In these series of blog posts I will write about the Game Boy serial communication protocol and how to interact with it by using an embedded development board. The code for the development board will be written in C, and the code running on the computer will be written in Rust.

The first part will consist on understanding the Game Boy serial communication protocol, becoming familiar with embedded development using the libopencm3 free/libre library and finally building a serial communication sniffer to capture the transmission of data on the Game Link Cable.

The second part will focus on understanding the protocol used in the Game Boy printer, and how to build a virtual printer to store images on our computer (instead of actually printing them).

The third and final part will focus on printing on the Game Boy printer from our computer (without using a Game Boy).

Intro

In this post I will be explaining how I build a Game Boy serial communication sniffer using an ARM embedded development board. I will start by explaining how the Game Boy serial protocol works, then we will become familiar with the particular development board I will be using and the library to use its peripherals, and finally I will explain how I built the sniffer.

For this project I choose to use the NUCLEO-F411RE development board from STMicroelectronics, which is based on the STM32F411 ARM microcontroller, which runs at 100MHz, has many GPIOs, and has one USART conveniently connected to a USART to USB interface. One of the reasons to choose this board is it’s low price. Instead of using the official ST library for the microcontroller to manage its hardware I decided to try the libopencm3 library, a free/libre low level hardware library for many ARM Cortex-M3 and M4 microcontrollers.
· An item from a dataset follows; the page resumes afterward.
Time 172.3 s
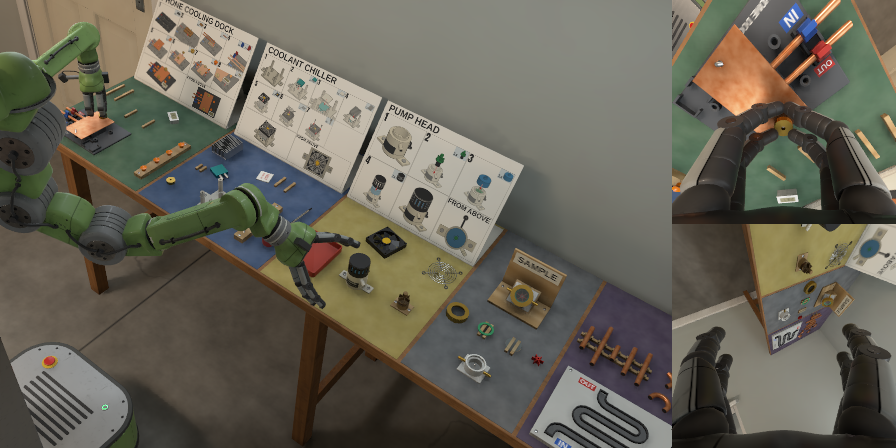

The list of materials used in this project are the following:

• Game Boy Game Link Cable, $1.77 (at AliExpress)
• NUCLEO-F411RE, $13 (at Mouser, at Farnell)
• Dupont Wire Jumper cables with at least one Female tip, $1 (at AliExpress)

Game Boy serial protocol

The Game Boy (and the Game Boy Color) have a serial communication port that was used for two player games as well as to interface with peripherals like the Game Boy Printer. The serial protocol is quite simple. In the following drawing you can see what each of the 6 pins on the port do (from the cable point of view):

For a serial communication two devices will be connected together: a master and a slave. The master will control the clock (SCK) signal which indicates when bits start and stop. The master will be sending data to the slave through the Serial Out (SOUT) line while the slave will be sending data to the master through the Serial In (SIN) line. The SD line is not used in games nor the Game Boy Printer, and it’s not clear if it’s used in any way. All signals work at 5V TTL.

The original Game Boy dives the clock (SCK) at 8192 Hz, allowing a transfer rate of 1 KB/s.

Data is sent and received in bytes, and the master decides when a byte is both sent (SOUT) and received (SIN), which happens at the same time (basically, the two devices will exchange a byte).

This byte transfer can be easily implemented by having a byte register on every device which keeps shifting out a sending bit and shifting in a receiving bit on every clock cycle. The bit shifted out will be the most significant one and the bit shifted in will be the least significant one. After 8 clock cycles, the two devices will have exchanged a complete byte. The following diagram shows the byte register state at transfer each cycle (taken from the Pan Docs):

o7 o6 o5 o4 o3 o2 o1 o0
o6 o5 o4 o3 o2 o1 o0 i7
o5 o4 o3 o2 o1 o0 i7 i6
o4 o3 o2 o1 o0 i7 i6 i5
o3 o2 o1 o0 i7 i6 i5 i4
o2 o1 o0 i7 i6 i5 i4 i3
o1 o0 i7 i6 i5 i4 i3 i2
o0 i7 i6 i5 i4 i3 i2 i1
i7 i6 i5 i4 i3 i2 i1 i0

The following Oscilloscope capture of a serial communication shows the transfer of a few bytes. Since the bits are shifted out from the most significant bit of the transfer byte, the order of bits will be from 7 to 0:

As we can see from the oscilloscope capture, the bit value is put on the data line when the clock signal falls and is replaced by the next bit at the next clock signal fall. This means that a good opportunity to read the bit value is when the clock signal rises.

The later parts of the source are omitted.